“Divisão da direita pode abrir caminho para reeleição de Lula”, diz especialista

Presidente Lula

A indefinição da direita sobre quem será seu principal candidato à Presidência em 2026 pode acabar favorecendo Lula, avalia o analista de economia e política Miguel Daoud. Em entrevista à BM&C News, Daoud afirmou que, apesar da perda de tração do atual presidente nas pesquisas recentes, o cenário fragmentado da oposição cria condições para que Lula preserve o favoritismo e até recupere força ao longo do tempo.

Segundo ele, as pesquisas divulgadas mostram um padrão semelhante: Lula perde pontos, mas segue liderando as intenções de voto diante de um campo opositor ainda dividido.

É um cenário de hoje, não quer dizer que esse quadro vá permanecer assim até a eleição”, ponderou.

Avaliação do governo Lula e as eleições de 2026

Na avaliação de Daoud, a eleição de 2026 já se desenha como altamente polarizada, o que faz da rejeição um dos principais fatores de decisão do eleitor.

Quando você tem uma eleição polarizada, a rejeição passa a ser determinante”, afirmou.

Nesse contexto, o eleitor tende a optar pelo “menos rejeitado”, e não necessariamente por uma adesão programática. Para o analista, enquanto Lula enfrenta desgaste, a direita ainda não conseguiu apresentar um nome que unifique diferentes segmentos do eleitorado conservador e liberal.

Flávio Bolsonaro e Tarcísio disputam espaço na direita

Daoud destacou que hoje há duas forças distintas dentro do campo da direita. De um lado, Flávio Bolsonaro, identificado diretamente com o bolsonarismo; de outro, Tarcísio de Freitas, que atrai setores da direita que buscam um perfil menos ideológico e mais próximo do mercado.

Você tem segmentos de direita que querem o Tarcísio e não querem o Flávio por julgá-lo mais radical. Enquanto essa divisão persistir, o cenário eleitoral seguirá indefinido, o que acaba beneficiando Lula”, afirmou.

O analista avalia que, caso a direita consiga se unificar em torno de um nome, a rejeição ao presidente tende a aumentar.

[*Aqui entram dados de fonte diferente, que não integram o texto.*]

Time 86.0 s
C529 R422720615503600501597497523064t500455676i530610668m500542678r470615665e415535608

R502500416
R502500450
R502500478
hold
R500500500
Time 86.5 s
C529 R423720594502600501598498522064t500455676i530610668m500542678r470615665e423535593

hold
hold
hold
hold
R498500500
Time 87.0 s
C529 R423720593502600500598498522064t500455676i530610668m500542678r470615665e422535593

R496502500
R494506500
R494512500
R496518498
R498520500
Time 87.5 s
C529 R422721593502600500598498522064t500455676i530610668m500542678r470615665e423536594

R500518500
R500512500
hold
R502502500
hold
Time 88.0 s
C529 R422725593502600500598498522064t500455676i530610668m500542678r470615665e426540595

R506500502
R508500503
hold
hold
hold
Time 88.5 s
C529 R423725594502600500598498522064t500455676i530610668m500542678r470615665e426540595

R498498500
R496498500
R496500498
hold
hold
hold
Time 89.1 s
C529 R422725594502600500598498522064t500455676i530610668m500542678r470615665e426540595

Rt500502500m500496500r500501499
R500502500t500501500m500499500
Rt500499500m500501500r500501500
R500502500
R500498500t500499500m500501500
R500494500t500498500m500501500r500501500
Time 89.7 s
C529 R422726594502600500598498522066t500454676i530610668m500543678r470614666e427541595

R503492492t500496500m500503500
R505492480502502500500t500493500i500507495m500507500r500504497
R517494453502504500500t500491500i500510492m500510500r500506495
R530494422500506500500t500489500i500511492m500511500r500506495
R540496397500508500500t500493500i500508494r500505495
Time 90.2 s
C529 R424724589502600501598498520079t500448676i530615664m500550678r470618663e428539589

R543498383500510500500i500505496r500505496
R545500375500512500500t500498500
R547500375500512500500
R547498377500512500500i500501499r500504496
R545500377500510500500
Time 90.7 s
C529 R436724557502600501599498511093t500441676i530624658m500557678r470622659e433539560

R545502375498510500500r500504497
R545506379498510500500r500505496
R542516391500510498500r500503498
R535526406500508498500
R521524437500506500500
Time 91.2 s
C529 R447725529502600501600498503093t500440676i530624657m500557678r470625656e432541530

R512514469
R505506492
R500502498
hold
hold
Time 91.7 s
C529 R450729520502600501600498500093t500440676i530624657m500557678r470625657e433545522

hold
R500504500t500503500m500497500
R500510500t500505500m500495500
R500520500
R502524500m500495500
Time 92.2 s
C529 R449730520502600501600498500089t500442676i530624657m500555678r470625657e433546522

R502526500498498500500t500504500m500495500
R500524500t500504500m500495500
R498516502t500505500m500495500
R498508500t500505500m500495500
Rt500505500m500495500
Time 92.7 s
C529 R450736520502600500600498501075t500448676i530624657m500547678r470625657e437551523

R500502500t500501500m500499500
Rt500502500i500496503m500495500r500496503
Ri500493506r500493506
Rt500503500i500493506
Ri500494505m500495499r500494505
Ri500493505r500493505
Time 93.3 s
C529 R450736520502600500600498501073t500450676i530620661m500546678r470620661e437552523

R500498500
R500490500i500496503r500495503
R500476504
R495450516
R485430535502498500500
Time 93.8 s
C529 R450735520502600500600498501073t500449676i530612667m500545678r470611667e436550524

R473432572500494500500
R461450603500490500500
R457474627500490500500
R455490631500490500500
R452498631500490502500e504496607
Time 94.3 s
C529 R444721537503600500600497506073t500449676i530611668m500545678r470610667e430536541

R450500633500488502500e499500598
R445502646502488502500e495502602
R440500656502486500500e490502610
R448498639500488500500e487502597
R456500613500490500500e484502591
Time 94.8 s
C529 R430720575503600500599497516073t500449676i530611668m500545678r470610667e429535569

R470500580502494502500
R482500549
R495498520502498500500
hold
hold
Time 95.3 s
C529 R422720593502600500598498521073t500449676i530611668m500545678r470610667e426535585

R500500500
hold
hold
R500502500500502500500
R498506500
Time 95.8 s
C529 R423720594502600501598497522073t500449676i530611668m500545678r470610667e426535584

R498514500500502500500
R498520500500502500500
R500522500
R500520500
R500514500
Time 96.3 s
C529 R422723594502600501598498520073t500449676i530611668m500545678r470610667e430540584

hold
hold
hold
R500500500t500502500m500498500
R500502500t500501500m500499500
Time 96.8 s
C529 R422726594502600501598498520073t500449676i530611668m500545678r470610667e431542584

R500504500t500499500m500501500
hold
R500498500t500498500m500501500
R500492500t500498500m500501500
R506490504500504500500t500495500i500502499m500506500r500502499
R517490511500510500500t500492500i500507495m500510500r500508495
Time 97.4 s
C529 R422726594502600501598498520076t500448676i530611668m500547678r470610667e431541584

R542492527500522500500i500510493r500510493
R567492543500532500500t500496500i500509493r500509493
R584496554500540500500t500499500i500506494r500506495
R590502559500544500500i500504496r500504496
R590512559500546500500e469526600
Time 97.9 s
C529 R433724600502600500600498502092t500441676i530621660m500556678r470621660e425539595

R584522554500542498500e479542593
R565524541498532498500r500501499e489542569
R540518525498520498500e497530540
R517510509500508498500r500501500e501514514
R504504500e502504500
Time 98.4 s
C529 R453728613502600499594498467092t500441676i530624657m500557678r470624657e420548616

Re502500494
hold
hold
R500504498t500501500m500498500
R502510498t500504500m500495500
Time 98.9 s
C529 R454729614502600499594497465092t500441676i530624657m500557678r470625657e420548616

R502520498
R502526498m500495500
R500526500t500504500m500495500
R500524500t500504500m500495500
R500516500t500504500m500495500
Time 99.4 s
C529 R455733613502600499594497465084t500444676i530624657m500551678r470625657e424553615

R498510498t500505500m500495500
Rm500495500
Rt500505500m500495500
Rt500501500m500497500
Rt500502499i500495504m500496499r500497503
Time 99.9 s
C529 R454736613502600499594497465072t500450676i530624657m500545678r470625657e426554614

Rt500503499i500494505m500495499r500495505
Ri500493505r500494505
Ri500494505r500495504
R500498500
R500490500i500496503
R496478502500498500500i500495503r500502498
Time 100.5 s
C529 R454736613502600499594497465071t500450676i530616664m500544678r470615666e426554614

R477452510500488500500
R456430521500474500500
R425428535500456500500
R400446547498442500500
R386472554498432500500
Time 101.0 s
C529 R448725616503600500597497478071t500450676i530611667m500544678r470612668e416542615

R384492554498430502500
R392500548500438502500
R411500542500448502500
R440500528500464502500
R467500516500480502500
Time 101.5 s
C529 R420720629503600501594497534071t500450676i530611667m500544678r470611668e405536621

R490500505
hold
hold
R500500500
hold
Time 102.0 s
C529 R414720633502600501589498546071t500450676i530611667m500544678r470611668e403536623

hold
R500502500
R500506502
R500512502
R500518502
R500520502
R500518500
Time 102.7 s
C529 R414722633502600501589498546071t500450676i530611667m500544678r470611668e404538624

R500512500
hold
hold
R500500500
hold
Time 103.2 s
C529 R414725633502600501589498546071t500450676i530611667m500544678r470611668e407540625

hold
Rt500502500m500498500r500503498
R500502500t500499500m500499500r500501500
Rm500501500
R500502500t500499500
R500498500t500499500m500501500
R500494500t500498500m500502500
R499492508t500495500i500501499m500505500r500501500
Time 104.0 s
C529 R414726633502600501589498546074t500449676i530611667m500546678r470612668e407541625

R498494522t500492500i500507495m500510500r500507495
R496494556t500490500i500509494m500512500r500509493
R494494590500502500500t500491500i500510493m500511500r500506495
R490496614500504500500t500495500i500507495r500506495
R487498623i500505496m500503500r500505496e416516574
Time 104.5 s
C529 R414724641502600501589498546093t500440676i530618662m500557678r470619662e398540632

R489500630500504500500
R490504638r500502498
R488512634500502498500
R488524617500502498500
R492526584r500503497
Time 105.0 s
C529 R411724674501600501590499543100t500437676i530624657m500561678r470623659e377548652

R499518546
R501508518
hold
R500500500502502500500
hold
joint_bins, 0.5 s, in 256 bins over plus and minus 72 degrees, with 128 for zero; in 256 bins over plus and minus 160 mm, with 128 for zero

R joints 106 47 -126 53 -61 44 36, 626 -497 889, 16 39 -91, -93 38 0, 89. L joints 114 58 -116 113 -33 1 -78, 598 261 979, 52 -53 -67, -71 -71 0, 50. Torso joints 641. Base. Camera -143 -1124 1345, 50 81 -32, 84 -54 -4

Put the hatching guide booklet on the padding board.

Se isso vier a se definir, tenho quase certeza de que o Lula vai perder mais ainda. Quando a rejeição aumenta, a eleição fica mais fácil para o adversário”, disse.

Dúvidas internas favorecem Lula, diz analista

Na leitura de Daoud, a demora na definição da candidatura da direita permite que o governo Lula ganhe tempo para consolidar narrativas e reforçar políticas públicas.

Quanto mais tempo você leva nessa indefinição, mais você consolida os programas e a forma do PT e do Lula se apresentarem ao eleitor”, avaliou.

Ele afirmou ainda que o presidente dispõe de um “arsenal de medidas” que podem ser exploradas politicamente, mesmo sem anúncios formais, por meio de discursos e comunicação estratégica. Esse movimento, segundo Daoud, pode ajudar Lula a recuperar popularidade se a oposição permanecer dividida.

Papel da família Bolsonaro gera incertezas

Daoud também comentou os sinais contraditórios vindos do entorno do ex-presidente Jair Bolsonaro, como manifestações públicas de Michelle Bolsonaro que acabaram gerando dúvidas sobre o apoio a Flávio ou Tarcísio.

Para o analista, Jair Bolsonaro parece mais focado em manter o capital político do sobrenome para o futuro do que, necessariamente, em vencer a próxima eleição.

Talvez, para ele, neste momento, seja mais importante fortalecer o nome Bolsonaro do que ganhar uma eleição”, avaliou.

Michelle Bolsonaro como vice não muda o cenário

Questionado sobre a possibilidade de Michelle Bolsonaro integrar uma eventual chapa presidencial, Daoud foi categórico ao descartar impacto relevante. Segundo ele, a hipótese de Michelle como vice de Flávio não reduziria rejeições e poderia até ampliá-las, especialmente entre lideranças partidárias e setores do mercado financeiro.

Isso não mudaria o cenário. Pelo contrário, pode aumentar a rejeição desses caciques que hoje dialogam com o mercado financeiro”, afirmou.

Cenário segue aberto, mas indefinição ajuda Lula

Na avaliação final, Miguel Daoud afirmou que o cenário eleitoral seguirá volátil enquanto a direita não resolver suas disputas internas. Até lá, oscilações nas pesquisas devem continuar, mas a falta de clareza na oposição tende a favorecer Lula no curto e médio prazo.

Enquanto isso não for resolvido, vamos continuar vendo essa oscilação. E, nesse ambiente, Lula acaba sendo beneficiado”, concluiu.